13. The method as recited in claim 10, further comprising the step of determining the effects of said biological agent on differentiation of said Mesenchymal Chondrosarcoma stem cell population.

14. The method as recited in claim 10, further compising the step of inducing differentiation of said Mesenchymal Chondrosarcoma stem cell population.

15. The method as recited in claim 10, wherein said mesenchymal stem cell populations are contacted with a biological agent, and wherein said biological agent is a growth factor selected from the group consisting of fibroblast growth factor-1 (FGF-1), FGF-2, epidermal growth factor (EGF), EGF-like ligands, transforming growth factor-.alpha. (TGF.alpha.), insulin-like growth factor (IGF-1), nerve growth factor (NGF), platelet-derived growth factor (PDGF), and TGF.beta.and other growth factors, cytokines or hormones.

16. The method as recited in claim 10, wherein said mesenchymal stem cell populations are contacted with a biological agent, and wherein said biological agent is a trophic factor selected from the group consisting of brain-derived neurotrophic factor (BDNF), ciliary neurotrophic factor (CNTF), and glial-derived neurotrophic factor (GDNF).

17. The method as recited in claim 10, wherein said mesenchymal stem cell populations are contacted with a biological agent, and wherein said biological agent is a regulatory factor selected from the group consisting of phorbol 12-myristate 13-acetate, stauroporine, CGF-41251, tyrphostin, compounds which interfere with activation of the c-fos pathway, compounds which suppress tyrosine kinase activation, and heparan sulfate.
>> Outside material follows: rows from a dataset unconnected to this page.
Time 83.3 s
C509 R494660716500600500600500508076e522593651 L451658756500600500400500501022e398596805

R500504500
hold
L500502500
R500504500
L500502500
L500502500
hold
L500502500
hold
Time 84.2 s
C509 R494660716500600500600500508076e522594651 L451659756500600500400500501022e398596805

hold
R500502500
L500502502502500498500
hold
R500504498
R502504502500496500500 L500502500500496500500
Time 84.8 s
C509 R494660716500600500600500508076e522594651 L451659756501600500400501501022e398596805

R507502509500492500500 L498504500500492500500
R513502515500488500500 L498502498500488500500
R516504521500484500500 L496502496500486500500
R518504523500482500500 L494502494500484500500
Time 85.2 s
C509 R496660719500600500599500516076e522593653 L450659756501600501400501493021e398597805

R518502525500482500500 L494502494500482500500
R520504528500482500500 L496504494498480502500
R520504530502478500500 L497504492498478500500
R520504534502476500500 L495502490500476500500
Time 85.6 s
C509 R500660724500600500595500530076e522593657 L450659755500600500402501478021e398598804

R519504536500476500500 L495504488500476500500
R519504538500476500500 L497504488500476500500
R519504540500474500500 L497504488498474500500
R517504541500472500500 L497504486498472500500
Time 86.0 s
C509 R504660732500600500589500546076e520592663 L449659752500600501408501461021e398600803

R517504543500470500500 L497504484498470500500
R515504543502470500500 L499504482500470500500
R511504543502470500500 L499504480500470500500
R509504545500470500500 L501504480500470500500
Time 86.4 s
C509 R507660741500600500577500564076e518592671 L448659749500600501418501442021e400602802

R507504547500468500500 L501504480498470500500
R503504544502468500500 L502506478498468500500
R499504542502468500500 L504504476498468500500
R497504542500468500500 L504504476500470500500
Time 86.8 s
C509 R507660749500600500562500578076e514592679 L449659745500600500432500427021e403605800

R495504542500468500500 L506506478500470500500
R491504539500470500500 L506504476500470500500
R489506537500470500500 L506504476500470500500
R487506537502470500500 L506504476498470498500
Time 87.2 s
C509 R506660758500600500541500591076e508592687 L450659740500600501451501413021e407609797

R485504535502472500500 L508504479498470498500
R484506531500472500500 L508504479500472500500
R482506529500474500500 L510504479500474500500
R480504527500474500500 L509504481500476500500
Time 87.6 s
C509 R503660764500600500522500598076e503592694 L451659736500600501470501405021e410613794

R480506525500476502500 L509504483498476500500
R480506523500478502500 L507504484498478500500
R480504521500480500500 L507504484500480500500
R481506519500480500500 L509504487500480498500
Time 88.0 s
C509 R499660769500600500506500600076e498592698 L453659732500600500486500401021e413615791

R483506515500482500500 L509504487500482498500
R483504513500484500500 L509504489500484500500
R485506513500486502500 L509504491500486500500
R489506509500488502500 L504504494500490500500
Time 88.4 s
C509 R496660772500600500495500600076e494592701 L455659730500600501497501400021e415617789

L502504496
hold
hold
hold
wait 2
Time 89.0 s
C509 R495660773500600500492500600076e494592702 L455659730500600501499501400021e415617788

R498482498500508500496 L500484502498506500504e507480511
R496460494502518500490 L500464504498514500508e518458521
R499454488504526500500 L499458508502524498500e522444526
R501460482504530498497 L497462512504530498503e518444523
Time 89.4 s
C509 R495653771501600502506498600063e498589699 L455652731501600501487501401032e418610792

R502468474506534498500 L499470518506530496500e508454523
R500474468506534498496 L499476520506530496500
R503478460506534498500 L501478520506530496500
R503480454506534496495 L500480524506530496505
18. The method as recited in claim 10, wherein said mesenchymal stem cell populations are contacted with a biological agent, and wherein said biological agent is a hormone selected from the group consisting of activin and thyrotropin releasing hormone (TRH).

19. The method as recited in claim 10, wherein said mesenchymal stem cell populations are contacted with a biological agent, and wherein said biological agent is a macrophage inflammatory protein (MIP) selected from the group consisting of MIP-1.alpha., MIP-1.beta., and MIP-2.

20. The method as recited in claim 10, wherein said mesenchymal stem cell populations are contacted with a biological agent, and wherein the effect of the biological agent on proliferation of the Mesenchymal Chondrosarcoma cell population is determined by observing changes in size or number of the multipotent neural stem cells.